Tuesday 7 July 2009

Intermission and second half

The Claw languished in the safe keeping of Mr D for a long long time. This was entirely due to my poor memory. I forgot all about it for perhaps a year, then, starting up one day in alarm ("The Claw! The Claw!"), I had to ask John to re-send the old email, that I had lost, with Mr D's details on it, so that I could contact Mr D and find out if any of his contemporaries were still alive enough to have been consulted.

John duly searched for and sent me the email, and I forgot all about it again for a long time.

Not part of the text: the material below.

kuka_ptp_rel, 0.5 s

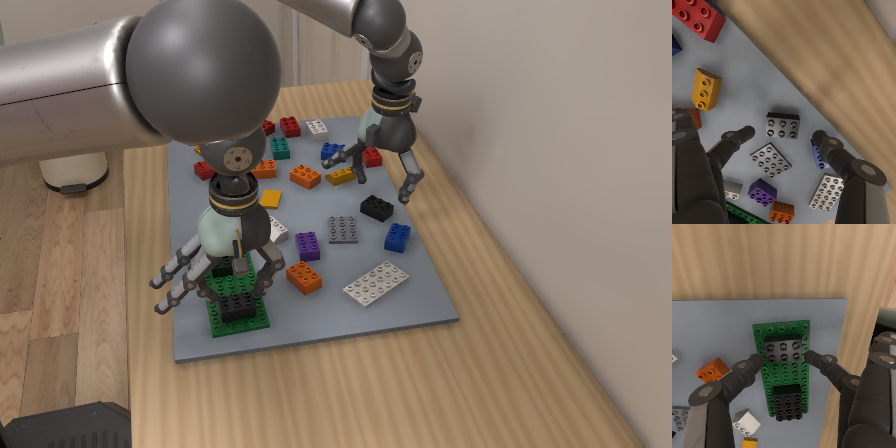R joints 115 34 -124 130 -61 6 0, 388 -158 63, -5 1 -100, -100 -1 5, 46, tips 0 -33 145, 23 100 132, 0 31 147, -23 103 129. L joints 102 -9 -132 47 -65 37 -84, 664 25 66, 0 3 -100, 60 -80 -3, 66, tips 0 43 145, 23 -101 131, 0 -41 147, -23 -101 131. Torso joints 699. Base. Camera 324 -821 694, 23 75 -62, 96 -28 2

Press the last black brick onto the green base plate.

Eventually, memory rallied, and I rang Mr D. to ask how he was getting on with his grouse foot enquiries. A slow, creaky voice informed me in that most genteel Edinburgh-Scots accent that, alas, no one knew of foot-curers any more. But never fear, he had the Claw, safely stored in a drawer. Good, I thought, no one has been maimed or savaged in the night, with only tell-tale scrabbly scratchy marks on the doors to indicate the escape of an unknown intruder after perpetrating a hideous crime against an elderly jeweller.

That could have been the end of the saga, but I had been on eBay - I knew that such brooches did come up from time to time, under various titles, including lucky rabbit's paw. I asked Mr D if he would be able to cannibalise (horrid thought!) another brooch to restore M's, if I could obtain something similar. Yes, he creaked genteelly, he thought perhaps he could. I offered to email him a picture of any brooch I managed to obtain. Oh nooooo, we don't have those computers or anything like that heeere..... (how crass of me to have thought of such a thing; he made it sound like they might still be getting used to the new-fangled electric light).

So the hunt for a donor was on. I stalked a selection (pictured below in Enter the Claw) and sent pictures of them to M. She didn't fancy any of them, but as it had been so long since she had clapped eyes on the original, I suspected that she had forgotten the sorry state it was in, and therefore couldn't compare it with the glorious condition (ahem) that the selected replacement was in. So I went ahead anyway; my blood was up by now, and M wasn't going to throw a talon in the works now!

I employed my considerable and surprising skill at last-second bidding to obtain the one I wanted, in the teeth of some determined opponents bidding furiously against each other. I really dislike bidding on eBay, as I hate that rush of adrenalin - anyone who has ever had a panic attack will know exactly how horrible adrenalin can feel - but I'm rather good at it, having been taught by the Lovely Son, who has nerves of steel and fast reflexes. I just have to have a little walk outdoors afterwards, breathing deeply, telling myself it's only shopping and greed, so get a grip.

When the chosen donor brooch arrived, it looked rather elderly and pathetic too, but had a striking resemblance to how M's Claw may have looked 20 years ago before baldness struck and toe-amputation occurred. I duly packed it off to Mr D the jeweller, with a polite letter and my contact details. And then I forgot about it again for a long time. Mrs Short Term Memory Loss meets the Claw of Forgetfulness... anyway, this time Mr D had assured me that he would let me know how he was getting on with the job.

Several prompts later, Mr D having an inordinate number of foreign holidays for a man of his advanced years, the postman brought me a little parcel. It was perhaps the most gruesome package I have ever received, and I opened it with the fire tongs and leather gardening gloves. Then without showing the cats, I rewrapped it with a note and sent it on to patient and unquestioning M, back in her home in Toronto. It could be her next birthday present, I said.